We do have confidential information in our spaces and want to keep this information inside of our intranet. However some spaces should be available in the DMZ accessible (r/w) for external users over the internet.
What kind of application architecture would you recommend?
The same for Jira. Some projects are strictly internal, others do need access for external users.
Thank you and best regards,
JIRA and Confluence have no notions of "DMZ". They provide users access to issues and pages.
What you're trying to do is completely supported though. You grant
If you want to do it with traditional DMZ, that's a different story - you're into multiple servers and services and building copying/synchronisation processes (there are add-ons to help with that)
You can let the public in through your firewall to access a Space with "Anonymous User" enabled, but they can't see any other Spaces that don't have that enabled. And even within that Space they can see, they can only do what the Permissions settings allows them to do.
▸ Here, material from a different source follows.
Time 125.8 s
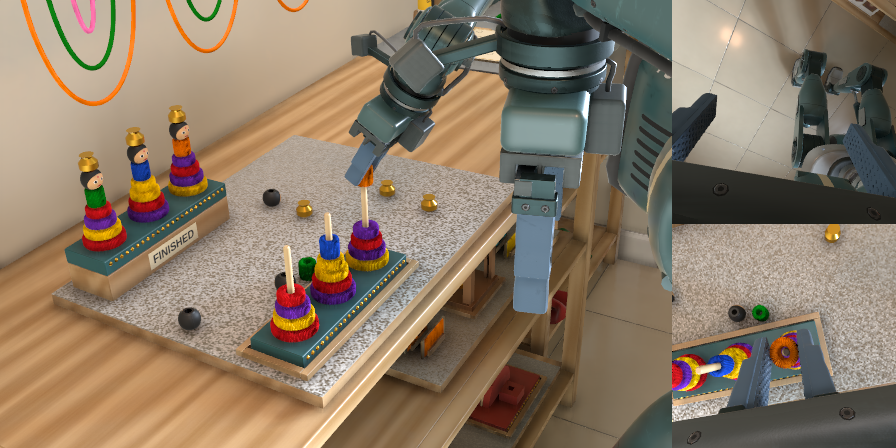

Based on the original post it sounds like they are saying that internal spaces should not be accessible outside (even by internal people). "We do have confidential information in our spaces and want to keep this information inside of our intranet." But that there are some spaces that they want read write access to outside. The only way of keeping the internal spaces only accessible on the internal network would be to have rules that drop the traffic based on IP and URL.
I see what you mean.
If they really do mean that no one can access if they are not connected directly within the intranet zone then firewwalls are teh requirement.
But I am not sure what they mean by "external users" - are these people sitting at home or in a hotel accessing the Spaces as a registered User, just connecting in remotely rather from their desk at the office?
We don't want to rely on Confluence security settings alone and would like to invoke our firewall. The problem is that I did not find a rule set that enables single space publishing for both, read- and write access.
It looks like the only solution would be to have two separate Confluence instances.
A Space "normally" can only be accessed by the Users that you grant access to .. so the Space is "confidential" to them.
Within that Space you can then View Restrict a page (and by inheritance all its Child pages) to a subset of the Users with access to the Space e.g. a task force or a executive committee etc
But by specific action of the Space Administrator, you can create Spaces for public access where they don't require login ... just like a normal web page .. by specifically turning on the Anonymous User option in the Space configuration - what they can do when they visit that page is up to the settings of the Permissions for that Anonymous User. Of course people with a registered user access can log in as normal and do other things in that Space like edit etc as per their personal Permissions for that Space. So whilst the Space is open to the public with no login, they can't edit or create any mischief, but your registered Users of that Space can manage the content
I don't know if you're still searching for solutions, but maybe other people do.
I would think about having two different Jira/Confluence instances, one internal and one in the DMZ and copy to the DMZ only the information which you really like to expose. This way you can guarantee that no internal information will be shared with the outside world.
If you further want to automate the jira information copy process, you could use an issue sync solution like Backbone Issue Sync. A solution like this also enables you to share only some fields of an issue.
For Confluence, I don't know of a solution which is the same way automated. However, you could use the internal Confluence as your authoring system and publish the space to the DMZ Confluence when you're done with your changes by using Scroll Versions and the Scroll Remote Publishing Endpoint.